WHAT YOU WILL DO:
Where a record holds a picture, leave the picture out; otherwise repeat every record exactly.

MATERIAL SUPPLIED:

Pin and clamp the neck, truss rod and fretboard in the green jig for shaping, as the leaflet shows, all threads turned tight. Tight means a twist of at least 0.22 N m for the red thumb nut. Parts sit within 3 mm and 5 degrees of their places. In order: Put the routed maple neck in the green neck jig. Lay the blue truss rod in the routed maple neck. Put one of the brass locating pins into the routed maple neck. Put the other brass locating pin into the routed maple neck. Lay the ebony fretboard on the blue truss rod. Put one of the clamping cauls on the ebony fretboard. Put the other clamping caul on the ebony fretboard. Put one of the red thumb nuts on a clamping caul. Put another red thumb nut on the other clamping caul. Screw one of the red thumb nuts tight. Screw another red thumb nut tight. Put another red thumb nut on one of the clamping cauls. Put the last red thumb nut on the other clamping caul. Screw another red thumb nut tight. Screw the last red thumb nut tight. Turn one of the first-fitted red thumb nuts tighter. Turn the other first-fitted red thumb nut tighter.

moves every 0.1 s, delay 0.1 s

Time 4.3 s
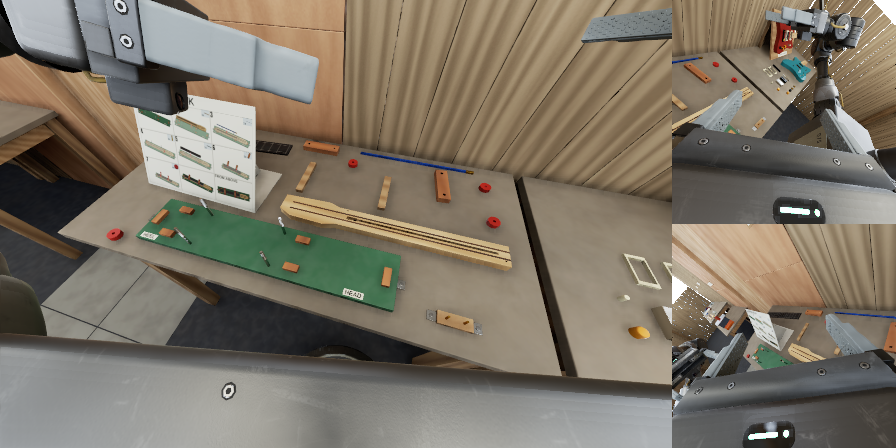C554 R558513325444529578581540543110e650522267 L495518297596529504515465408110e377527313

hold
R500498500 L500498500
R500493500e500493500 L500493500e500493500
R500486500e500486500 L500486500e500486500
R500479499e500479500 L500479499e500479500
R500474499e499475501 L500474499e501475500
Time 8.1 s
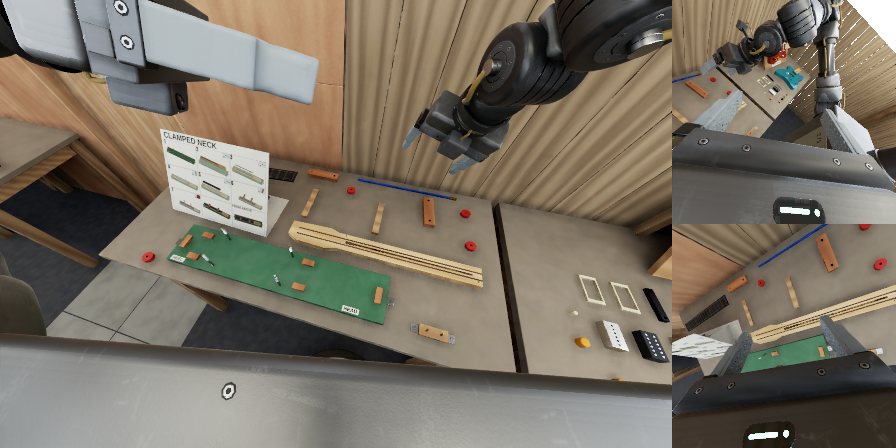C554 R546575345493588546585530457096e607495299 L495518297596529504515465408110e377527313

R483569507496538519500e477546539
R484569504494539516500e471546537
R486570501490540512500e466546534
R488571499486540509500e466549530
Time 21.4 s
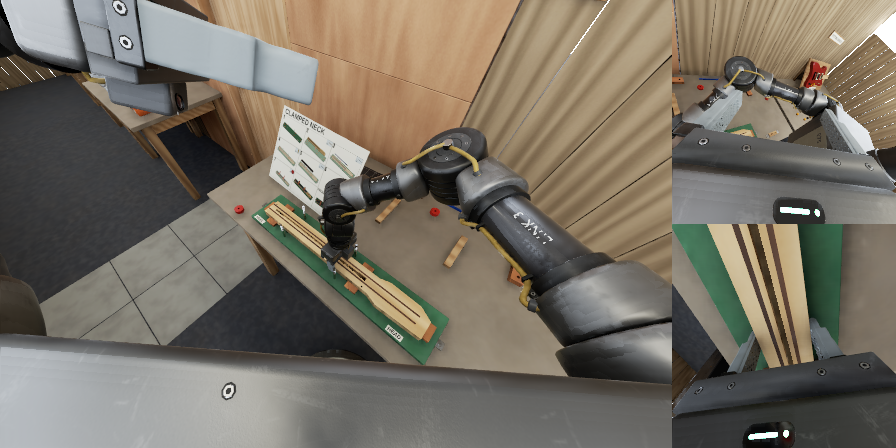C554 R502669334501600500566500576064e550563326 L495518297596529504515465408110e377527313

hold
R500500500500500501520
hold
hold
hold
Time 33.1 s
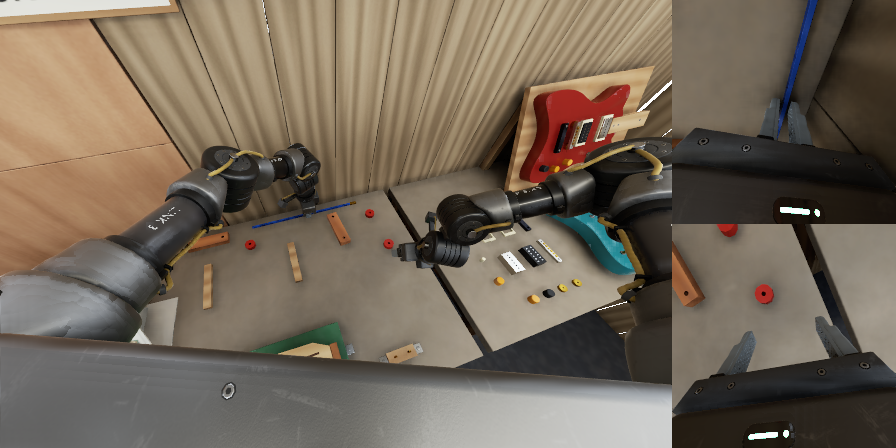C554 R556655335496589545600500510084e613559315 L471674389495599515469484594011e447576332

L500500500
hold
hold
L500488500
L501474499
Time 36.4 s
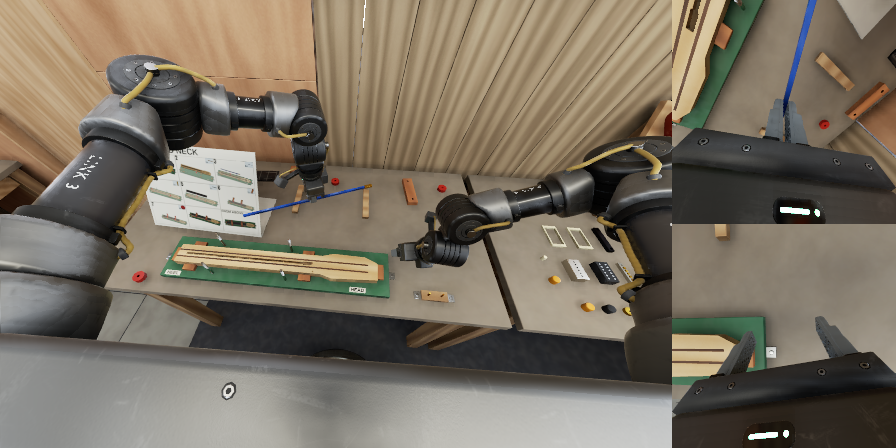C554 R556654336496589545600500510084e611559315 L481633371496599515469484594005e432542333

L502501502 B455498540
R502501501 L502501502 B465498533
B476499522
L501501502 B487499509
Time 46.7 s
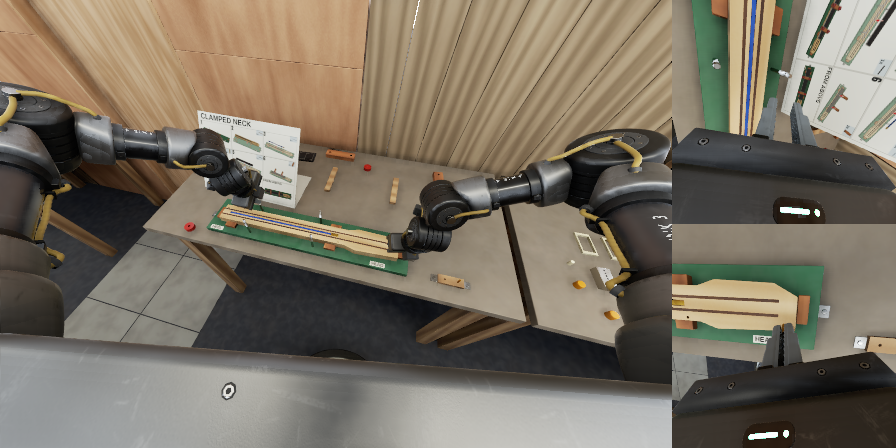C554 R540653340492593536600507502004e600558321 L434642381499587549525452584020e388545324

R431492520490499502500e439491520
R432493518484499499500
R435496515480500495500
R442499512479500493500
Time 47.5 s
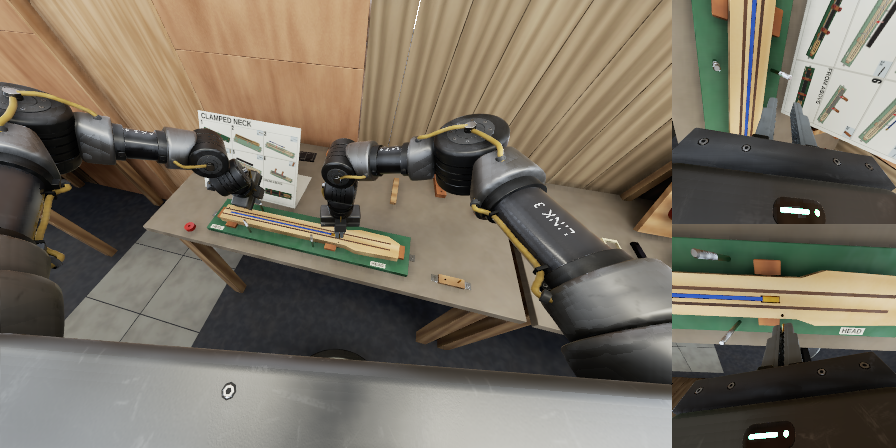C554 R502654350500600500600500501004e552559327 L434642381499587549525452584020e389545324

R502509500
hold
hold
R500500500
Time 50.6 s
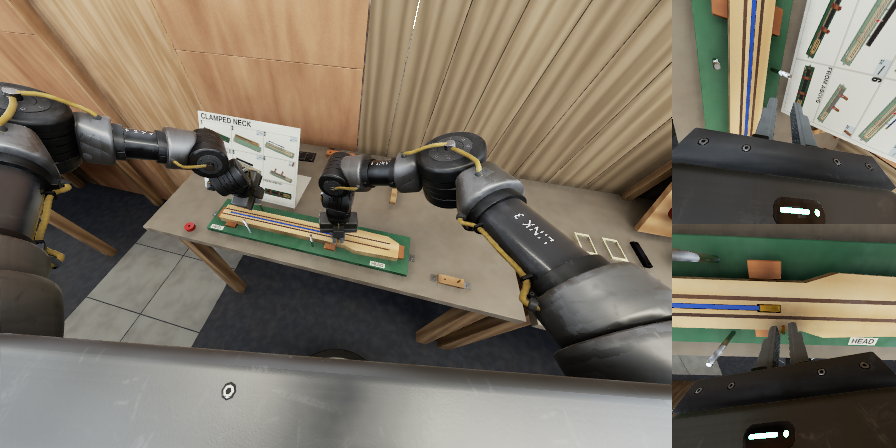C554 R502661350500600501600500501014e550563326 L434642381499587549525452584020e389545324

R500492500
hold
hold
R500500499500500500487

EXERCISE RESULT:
Pin and clamp the neck, truss rod and fretboard in the green jig for shaping, as the leaflet shows, all threads turned tight. Tight means a twist of at least 0.22 N m for the red thumb nut. Parts sit within 3 mm and 5 degrees of their places. In order: Put the routed maple neck in the green neck jig. Lay the blue truss rod in the routed maple neck. Put one of the brass locating pins into the routed maple neck. Put the other brass locating pin into the routed maple neck. Lay the ebony fretboard on the blue truss rod. Put one of the clamping cauls on the ebony fretboard. Put the other clamping caul on the ebony fretboard. Put one of the red thumb nuts on a clamping caul. Put another red thumb nut on the other clamping caul. Screw one of the red thumb nuts tight. Screw another red thumb nut tight. Put another red thumb nut on one of the clamping cauls. Put the last red thumb nut on the other clamping caul. Screw another red thumb nut tight. Screw the last red thumb nut tight. Turn one of the first-fitted red thumb nuts tighter. Turn the other first-fitted red thumb nut tighter.

moves every 0.1 s, delay 0.1 s

Time 4.3 s
C554 R558513325444529578581540543110e650522267 L495518297596529504515465408110e377527313

hold
R500498500 L500498500
R500493500e500493500 L500493500e500493500
R500486500e500486500 L500486500e500486500
R500479499e500479500 L500479499e500479500
R500474499e499475501 L500474499e501475500
Time 8.1 s
C554 R546575345493588546585530457096e607495299 L495518297596529504515465408110e377527313

R483569507496538519500e477546539
R484569504494539516500e471546537
R486570501490540512500e466546534
R488571499486540509500e466549530
Time 21.4 s
C554 R502669334501600500566500576064e550563326 L495518297596529504515465408110e377527313

hold
R500500500500500501520
hold
hold
hold
Time 33.1 s
C554 R556655335496589545600500510084e613559315 L471674389495599515469484594011e447576332

L500500500
hold
hold
L500488500
L501474499
Time 36.4 s
C554 R556654336496589545600500510084e611559315 L481633371496599515469484594005e432542333

L502501502 B455498540
R502501501 L502501502 B465498533
B476499522
L501501502 B487499509
Time 46.7 s
C554 R540653340492593536600507502004e600558321 L434642381499587549525452584020e388545324

R431492520490499502500e439491520
R432493518484499499500
R435496515480500495500
R442499512479500493500
Time 47.5 s
C554 R502654350500600500600500501004e552559327 L434642381499587549525452584020e389545324

R502509500
hold
hold
R500500500
Time 50.6 s
C554 R502661350500600501600500501014e550563326 L434642381499587549525452584020e389545324

R500492500
hold
hold
R500500499500500500487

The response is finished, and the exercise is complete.